Salaire moyen et salaire médian en France en 2026
En 2026, le salaire moyen en France atteint environ 3 675 € brut par mois, soit environ 2 785 € net, selon les projections basées sur les données INSEE 2024 et les augmentations salariales effectives de 2025-2026. Ce chiffre représente la moyenne des salaires, mais il est important de rappeler qu’il est influencé par les très hauts revenus, qui tirent la moyenne vers le haut.
Pour obtenir une vision plus réaliste de la rémunération en France, le salaire médian est un indicateur complémentaire intéressant. Il est estimé à environ 2 190 € net par mois en 2026 : cela signifie que 50 % des salariés gagnent moins que ce montant, et 50 % gagnent plus. Cet écart entre le salaire moyen et le salaire médian reflète les inégalités salariales persistantes sur le territoire.
Ces chiffres sont des repères essentiels pour évaluer votre position sur l’échelle des salaires en France, en tenant compte des différences selon le secteur d’activité, la région, l’âge ou le niveau de qualification, que nous détaillons dans la suite de cet article.
Tableau récapitulatif des salaires moyens et médians en France en 2026
| Type de salaire | Montant en euros |
|---|---|
| Salaire moyen brut mensuel | 3 340 € |
| Salaire moyen net mensuel | 2 550 € |
| Salaire médian brut mensuel | 2 850 € |
| Salaire médian net mensuel | 2 190 € |
Évolution des salaires en France en 2026
En 2026, les salaires en France poursuivent leur progression modérée, dans un contexte marqué par une inflation maîtrisée autour de 1,3 % à 1,4 % et une croissance économique modeste. Les augmentations salariales moyennes oscillent entre 2,0 % et 3,2 % selon les secteurs, nettement moins importantes qu’en 2024-2025, mais restant supérieures à l’inflation, permettant ainsi un gain de pouvoir d’achat.
Cette évolution reste contrastée selon les catégories professionnelles.
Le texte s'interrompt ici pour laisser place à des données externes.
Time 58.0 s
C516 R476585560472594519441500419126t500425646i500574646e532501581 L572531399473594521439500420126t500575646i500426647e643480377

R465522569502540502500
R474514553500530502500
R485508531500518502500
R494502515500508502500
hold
Les cadres bénéficient en moyenne de hausses plus importantes, notamment dans les secteurs en tension tels que la technologie, l’ingénierie et la santé. À l’inverse, les salariés des secteurs plus fragiles, comme l’hôtellerie-restauration ou certains services, voient leurs salaires progresser plus lentement.
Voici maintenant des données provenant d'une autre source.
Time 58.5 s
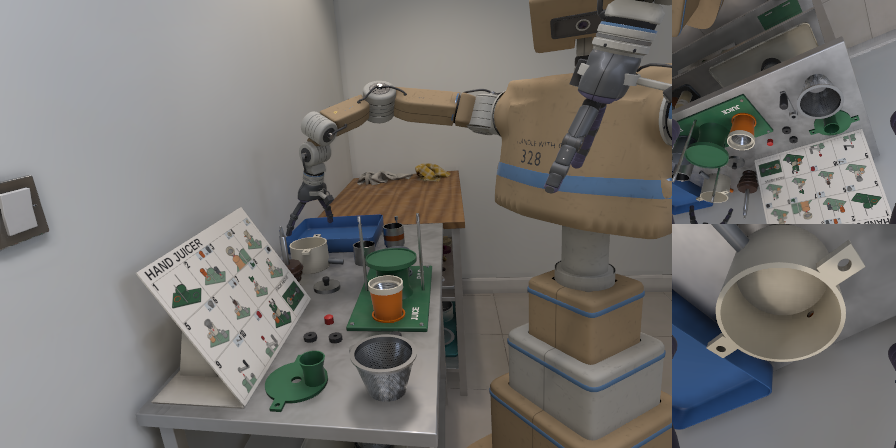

Dans la fonction publique, l’année 2026 se caractérise par un gel du point d’indice pour la troisième année consécutive. Aucune augmentation générale des rémunérations n’est prévue, impactant directement le pouvoir d’achat des fonctionnaires, même si le SMIC continue d’exercer une influence sur les grilles indiciaires les plus basses.
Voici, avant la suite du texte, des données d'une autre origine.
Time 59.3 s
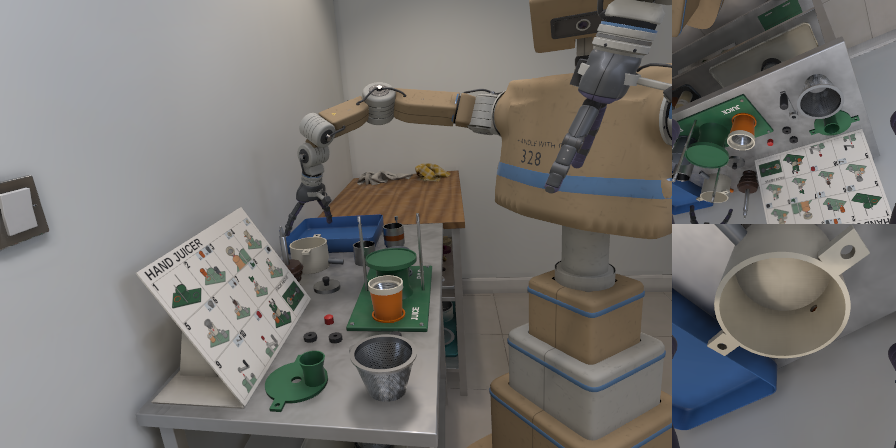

Les négociations salariales restent au cœur des préoccupations des entreprises, qui cherchent à fidéliser leurs talents tout en maîtrisant leurs coûts. Les perspectives pour 2026-2027 laissent entrevoir une poursuite de ces évolutions, avec une attention particulière portée aux métiers en tension et aux secteurs en croissance.
Le SMIC en 2026 : revalorisation au 1er janvier
Au 1er janvier 2026, le SMIC a été revalorisé de +1,18 %, portant le montant horaire brut à 12,02 € (contre 11,88 € auparavant). Cela représente un salaire mensuel brut de 1 823,03 € pour un temps plein, soit environ 1 443,11 € net.
Cette augmentation, bien que modérée, s’inscrit dans la mécanique automatique de revalorisation du SMIC en fonction de l’inflation et de l’évolution des salaires des 20 % les moins bien rémunérés. Sur un an, un salarié au SMIC perçoit donc environ 21,23 € brut supplémentaires par mois.
Comparaison des salaires par secteur d’activité en France en 2026
En 2026, les salaires en France varient fortement selon les secteurs d’activité, reflétant le niveau de qualification, la tension sur le marché de l’emploi et la valeur ajoutée générée. Les secteurs de la santé, de la technologie et de la finance offrent les rémunérations les plus élevées, tandis que les secteurs des services à la personne et de l’hôtellerie-restauration restent en dessous de la moyenne nationale.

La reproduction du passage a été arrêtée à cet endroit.